It has been hypothesized that the upper and lower regions of the human uterus are functionally distinct [1]. During labour, the upper segment has a more contractile phenotype, contracting to push down and initiate delivery of the baby, whilst the lower segment, maintains a more relaxed phenotype, to facilitate delivery of the baby through the lower segment of the uterus and cervix. A number of genes, thought to be involved in the onset of labour, have been shown to be differentially expressed in upper and lower segment myometrial tissues [27]. These observations support the notion that upper and lower segments of the pregnant human uterus may be functionally distinct.

The objective of the current study was to establish primary cultures of human myometrial cells isolated from paired upper and lower segment myometrial biopsies for ten passages and evaluate and compare the expression of smooth muscle markers, fibroblast markers, contractile proteins or labour associated proteins over time. For the purpose of this study, smooth muscle markers were defined as; α smooth muscle actin, calponin, caldesmon, and tropomyosin, since α smooth muscle actin is part of the contractile machinery of smooth muscle cells and calponin, caldesmon, and tropomyosin are proteins that modulate muscle cell contractility through their ability to bind to α smooth muscle actin [810]. Fibroblast markers used were vimentin, a filament protein that is typically used to identify fibroblasts [11, 12] and a fibroblast surface protein called IB10 (http://Abcam.com). The gap junction protein, connexin 43 and the oxytocin receptor are labour associated genes known to be up-regulated at the time of labour onset in human myometrium [3, 5, 13, 14].
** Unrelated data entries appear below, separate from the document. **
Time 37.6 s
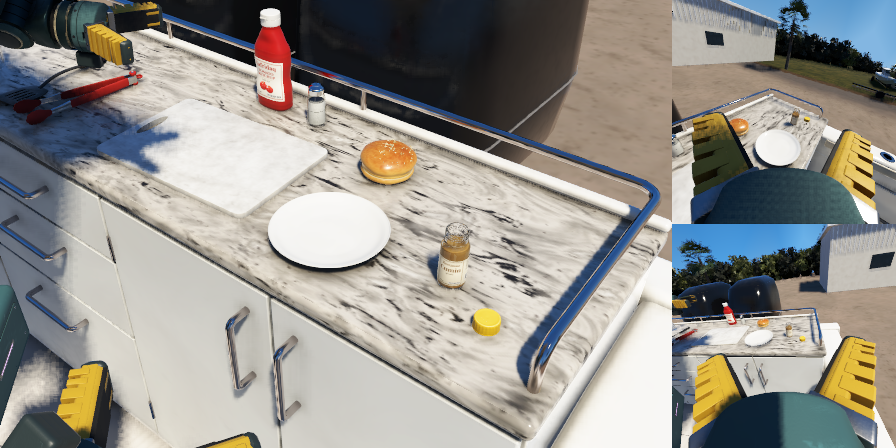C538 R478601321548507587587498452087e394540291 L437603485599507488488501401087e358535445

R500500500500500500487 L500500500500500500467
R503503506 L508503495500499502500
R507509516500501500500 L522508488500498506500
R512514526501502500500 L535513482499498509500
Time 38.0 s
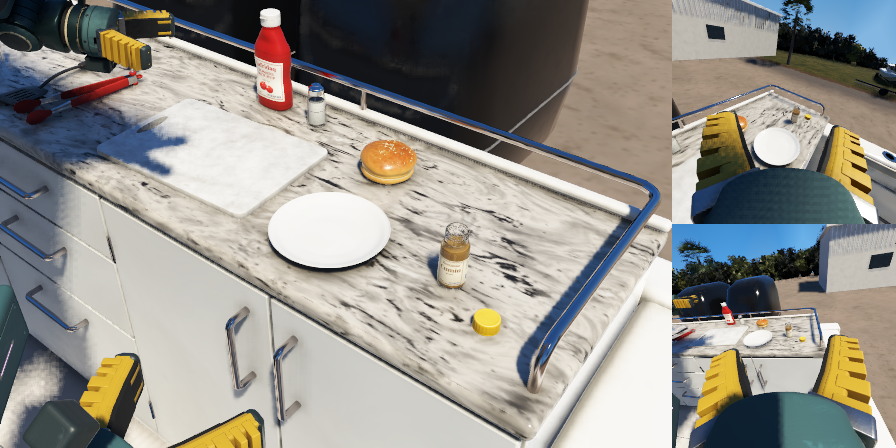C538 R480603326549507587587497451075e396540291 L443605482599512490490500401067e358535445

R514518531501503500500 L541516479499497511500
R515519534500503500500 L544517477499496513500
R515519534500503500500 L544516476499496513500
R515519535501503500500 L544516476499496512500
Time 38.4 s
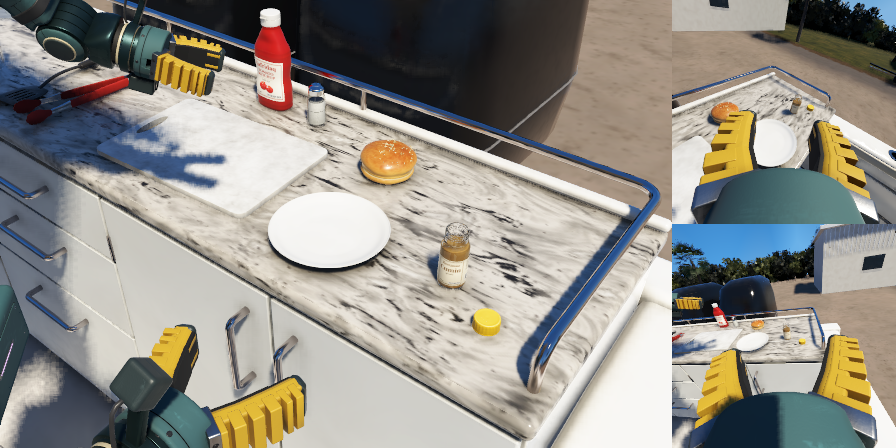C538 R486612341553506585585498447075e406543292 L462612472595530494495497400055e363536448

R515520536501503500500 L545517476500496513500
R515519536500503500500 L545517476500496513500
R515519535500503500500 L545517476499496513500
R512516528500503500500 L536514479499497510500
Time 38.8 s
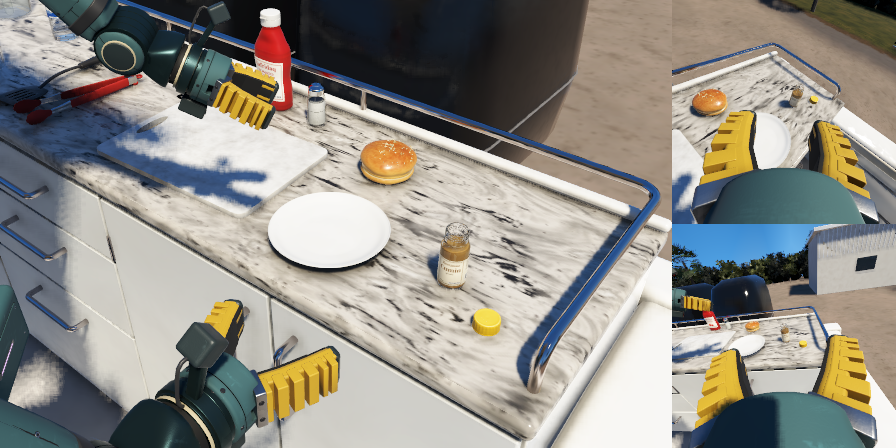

In addition, labour is commonly considered an inflammatory process and up-regulation of inflammatory genes including interleukin-1β (IL-1β), cyclo-oxygenase-2 (COX-2) and interleukin-8 (CXCL8) is observed [1517, 5]. We therefore tested the ability of the upper segment myometrial cells to respond to an inflammatory stimulus compared to lower segment cells. For this study, interleukin-1β (IL-1β) was used as the inflammatory stimulus, and cyclo-oxygenase-2 (COX-2) mRNA expression and interleukin-8 (CXCL8) release were the outcomes measured.

Methods

Sample collection

Institutional ethical committee approval was obtained (Conjoint Health Research Ethics Board, Office of Medical Bioethics at the University of Calgary) for the collection of myometrial biopsies to study the mechanisms of human labour. Women undergoing delivery by elective caesarean section at term were recruited, fully informed and consented to the study. In the current study, none of the women had any known underlying diseases, all were Caucasian with ages ranging from 25-41. Indications for caesarean delivery included breech presentation or previous caesarean delivery. Gestational age ranged from 38 weeks + 4 days to 39 weeks + 0 days and no clinical signs of labour were observed. Paired biopsies were collected from the lower and upper regions of the uterus following delivery of the infant. The lower segment biopsy was taken from the exposed myometrium on the upper aspect of the lower segment incision. The upper segment biopsies were all taken from the side opposite the placenta on the anterior or posterior aspect of the upper segment. Palpation and visualization of the uterus determined where the upper segment begins and samples were taken from approximately half way between the upper edge of the lower segment incision and the tip of the fundus. For the upper segment biopsy, the decidual layer was first dissected away and a small piece of myometrium grasped with fine forceps and dissected with Iris scissors. All samples were placed immediately into sterile cold Hank’s Balanced Salt Solution (HBSS) (Life Technologies, Burlington, ON, Canada), containing antibiotic-antimycotics (1x Penicillin-Streptomyocin-Amphotericin B) (Gibco, Life Tecnologies, Inc), and transported to the laboratory for myometrial cell isolation within 30 minutes of delivery.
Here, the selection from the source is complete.